Because passive funds returns have outperformed active funds' (once you take fees into consideration) any way you look at it in the past 50 years with the only exception of recession periods. Actively managed funds outperform passively managed funds only during recession periods.

You will find active funds that outperform indexes at any given time but there is no set criteria to identify them and they are by no means consistent. Hence, there is no method by which to consistently beat the index that can be replicated.
 
All - I suggest you have a good read before giving out meaningless suggestions.

OP - email in trust if you wish. Most in here have no clue whatsoever
 
All - I suggest you have a good read before giving out meaningless suggestions.

OP - email in trust if you wish. Most in here have no clue whatsoever

Do you mind telling us what qualifies you to give better advice than the rest of us? Do you hold any academic or professional qualification related to finance or asset management or is it purely down to your personal studying of the subject?

If there is any conflict of interest perhaps it's appropriate to disclose it.
 
I'm in similar situation to OP (kinda).

What are good websites to get started in investments?

I have so far invested in a couple of multi-asset type growth funds, as ISAs, through Fidelity. Good idea? What else would you recommend?

:)
 
Do you mind telling us what qualifies you to give better advice than the rest of us? Do you hold any academic or professional qualification related to finance or asset management or is it purely down to your personal studying of the subject?

If there is any conflict of interest perhaps it's appropriate to disclose it.

Over the past few months I have been, unwillingly I might add, thrown into the world of investing. I certaindly do not know it all, but I have had to closely look at anything to do with fees inc IT's, hedge funds, direct equity holdings, bonds, guilts, Trusts etc. I do wonder if I know too much now to be honest with you. I wish I knew nothing and just plodded along, but sadly, this isn't how my brain works.

I am not a professional in this field, as as stated constanty, I wish to convey nothing as advice. Merely, I express my thoughts & experiences thus far in a world which delights in hidden charges, fees etc etc
 
I'm in similar situation to OP (kinda).

What are good websites to get started in investments?

I have so far invested in a couple of multi-asset type growth funds, as ISAs, through Fidelity. Good idea? What else would you recommend?

:)

Have a read of trustnet & citywire etc. I'm not going to give specific suggestions.
 
I just find a little worrying to go into active funds, when there is tons of research by pro's that say they hardly ever beat passive funds over the long term.

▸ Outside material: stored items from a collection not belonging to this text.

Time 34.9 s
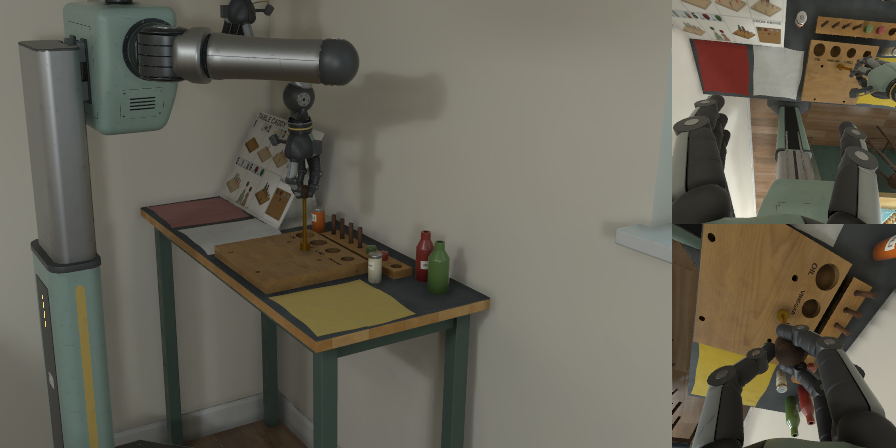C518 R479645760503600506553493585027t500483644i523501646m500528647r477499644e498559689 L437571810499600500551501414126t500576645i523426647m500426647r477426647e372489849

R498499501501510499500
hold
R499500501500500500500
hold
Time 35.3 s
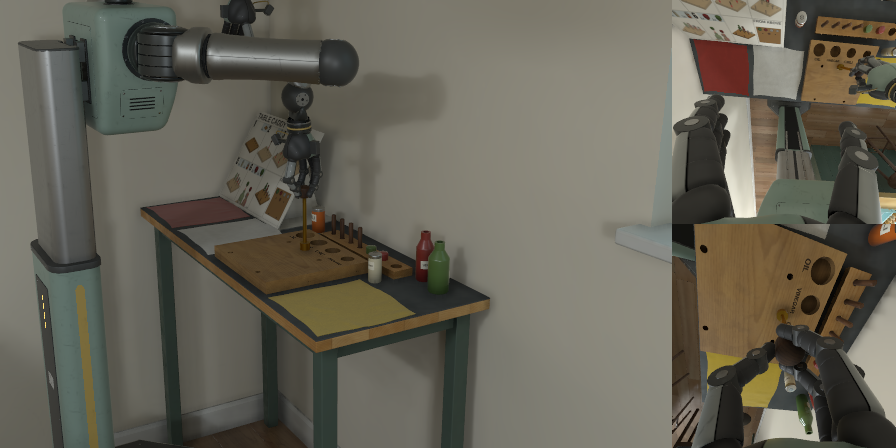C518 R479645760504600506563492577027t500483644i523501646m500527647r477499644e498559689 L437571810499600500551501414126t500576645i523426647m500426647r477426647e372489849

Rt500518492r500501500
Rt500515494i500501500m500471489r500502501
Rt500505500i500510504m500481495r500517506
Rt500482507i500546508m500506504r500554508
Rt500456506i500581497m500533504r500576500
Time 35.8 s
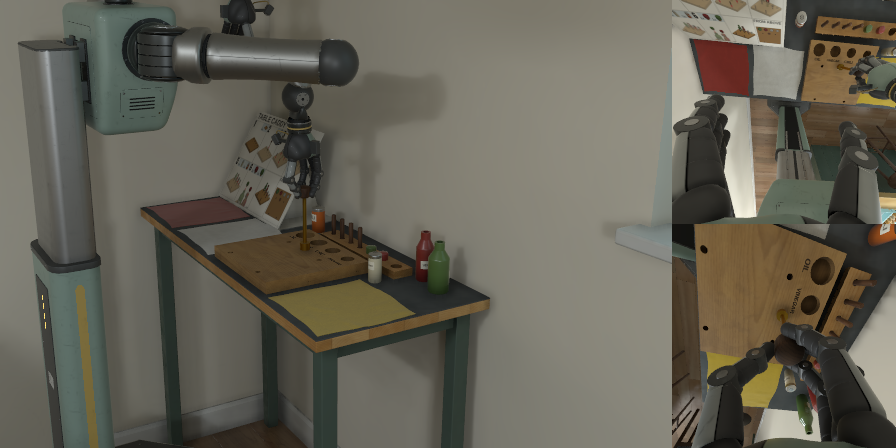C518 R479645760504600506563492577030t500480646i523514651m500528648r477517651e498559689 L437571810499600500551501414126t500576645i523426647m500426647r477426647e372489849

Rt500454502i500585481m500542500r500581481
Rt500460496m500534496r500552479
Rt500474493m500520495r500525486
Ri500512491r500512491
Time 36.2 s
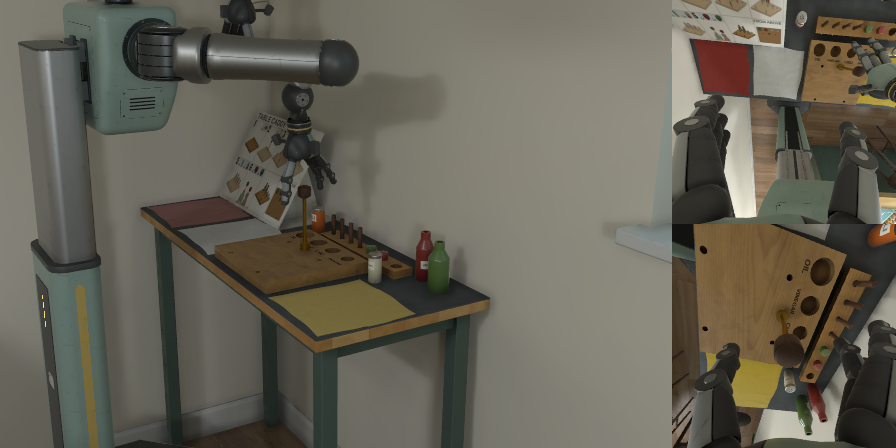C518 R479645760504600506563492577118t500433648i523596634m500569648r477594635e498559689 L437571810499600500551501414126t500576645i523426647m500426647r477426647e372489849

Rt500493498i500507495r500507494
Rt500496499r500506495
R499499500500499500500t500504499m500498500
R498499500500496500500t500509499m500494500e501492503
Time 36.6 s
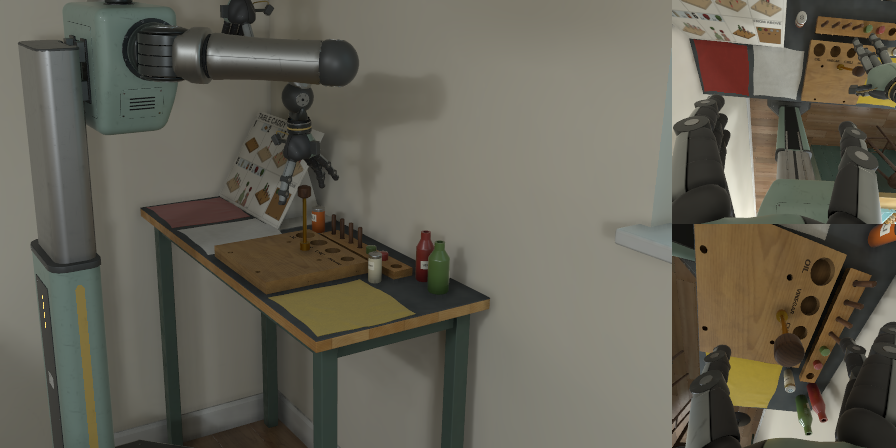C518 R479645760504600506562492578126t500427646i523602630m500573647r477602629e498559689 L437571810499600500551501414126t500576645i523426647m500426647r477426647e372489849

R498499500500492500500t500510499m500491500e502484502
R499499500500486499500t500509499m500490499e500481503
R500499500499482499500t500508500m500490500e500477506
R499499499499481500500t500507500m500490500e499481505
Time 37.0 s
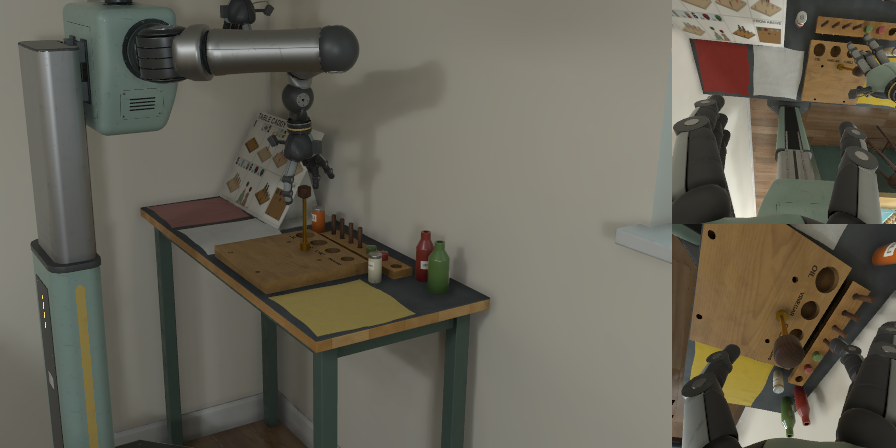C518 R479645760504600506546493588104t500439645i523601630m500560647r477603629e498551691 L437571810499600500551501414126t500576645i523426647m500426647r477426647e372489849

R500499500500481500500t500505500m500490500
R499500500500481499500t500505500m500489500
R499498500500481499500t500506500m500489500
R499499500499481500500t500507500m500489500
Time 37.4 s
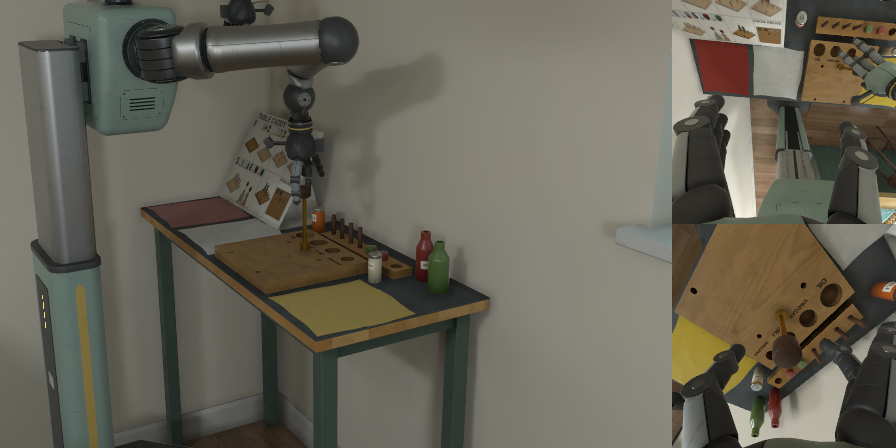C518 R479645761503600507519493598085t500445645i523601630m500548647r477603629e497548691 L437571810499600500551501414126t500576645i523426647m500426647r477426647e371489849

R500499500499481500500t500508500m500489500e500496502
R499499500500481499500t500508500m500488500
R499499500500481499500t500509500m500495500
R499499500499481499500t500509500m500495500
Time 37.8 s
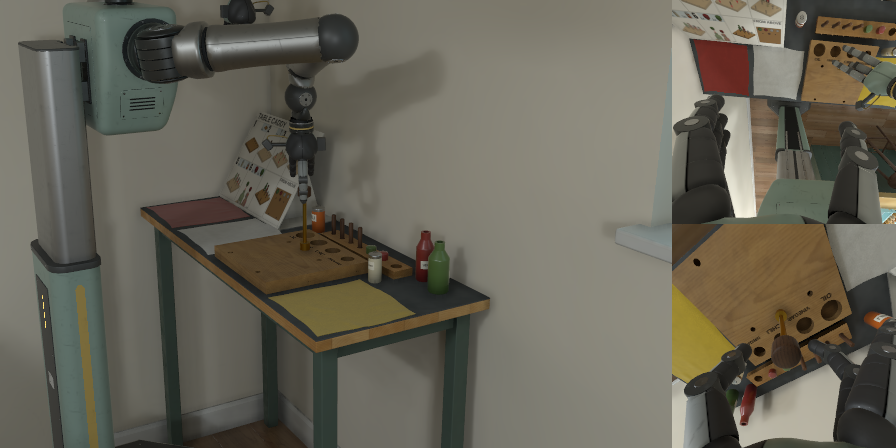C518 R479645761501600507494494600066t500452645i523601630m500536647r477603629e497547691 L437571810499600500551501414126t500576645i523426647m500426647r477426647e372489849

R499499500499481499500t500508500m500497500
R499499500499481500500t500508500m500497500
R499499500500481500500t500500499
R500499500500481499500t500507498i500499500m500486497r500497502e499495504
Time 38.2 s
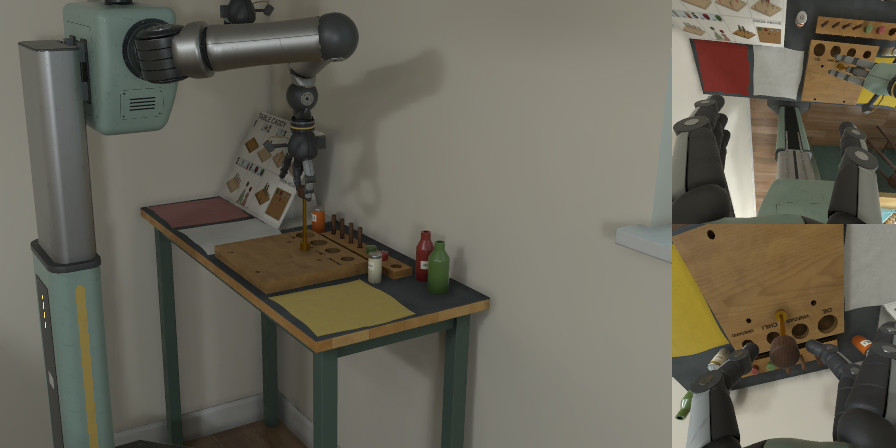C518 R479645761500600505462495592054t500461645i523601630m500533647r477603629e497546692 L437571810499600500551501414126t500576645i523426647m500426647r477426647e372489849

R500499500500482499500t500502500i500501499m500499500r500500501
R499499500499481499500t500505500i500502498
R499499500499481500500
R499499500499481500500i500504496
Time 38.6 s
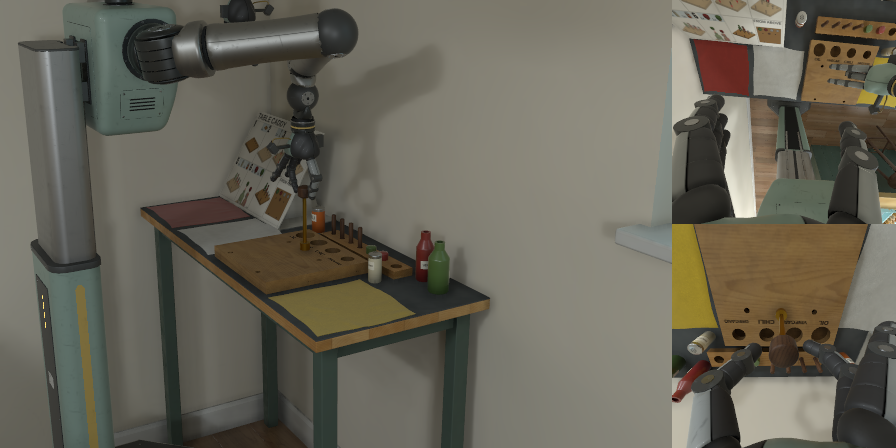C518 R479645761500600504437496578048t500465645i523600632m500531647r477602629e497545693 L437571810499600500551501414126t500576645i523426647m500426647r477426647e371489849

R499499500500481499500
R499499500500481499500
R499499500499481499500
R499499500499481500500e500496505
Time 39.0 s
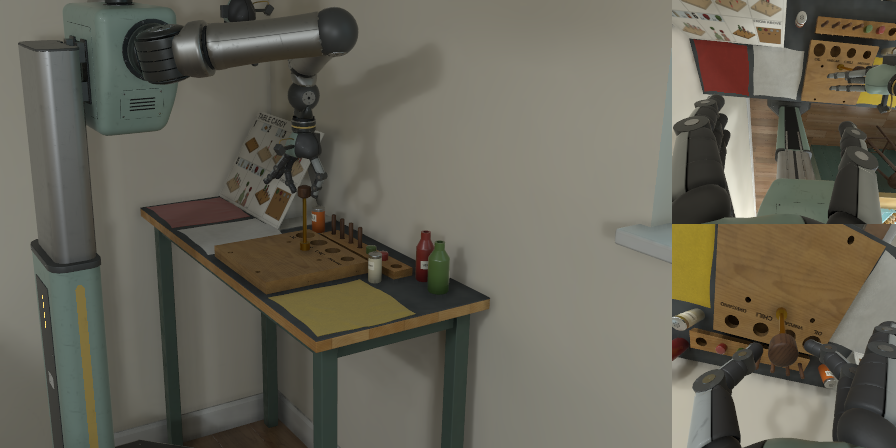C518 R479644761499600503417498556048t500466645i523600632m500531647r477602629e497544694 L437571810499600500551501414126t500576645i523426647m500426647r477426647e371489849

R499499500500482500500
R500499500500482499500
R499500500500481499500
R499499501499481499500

They beat it for 2 years, but loose it again the next.
 
With investments, only invest what you are prepared to lose !
As most these days that guarantee return on capital tend to lock you in for 3-5 years and you get a low return which is of course subject to income tax.
Better off in an ISA !
 
My dad runs some shares frp, some fleet street investment guide. he generally follows these suggestions and so far has done pretty well with the majority of investments...

I on the other hand threw some money at the lucky dip at my local petrol station... now to see who wins?!
 
I don't want to lose it on a high risk thing, it will be saved toward a deposit! But any ideas on what I should do with it?

You've already answered your own question - you don't want to lose it, it will be saved towards a deposit....

Or should I just stick it in a bank for a few years adding to it?

If you're saving it towards a deposit then yes - shop around, find a good ISA - job done.
 
%k is not a lot to invest really, so you can not expect a high return, unless you want to risk the 5k capital on a venture.
That is the problem you have !
So either on E saver a/c which give from 2-3.2% less Income tax, or ISA which I thing average return is 2.5-3%, which is tax free.
Remember you need to keep the 5K in the a/c for a full year to benefit from the ISA return.
 
E Savers are rubbish atm... not even close to 2% think mine got around £3 last year in interest with a not inconsiderable amount in there - I've just moved most of my money into a cash ISA which is about as safe as you can get atm with any kinda return (about 3%).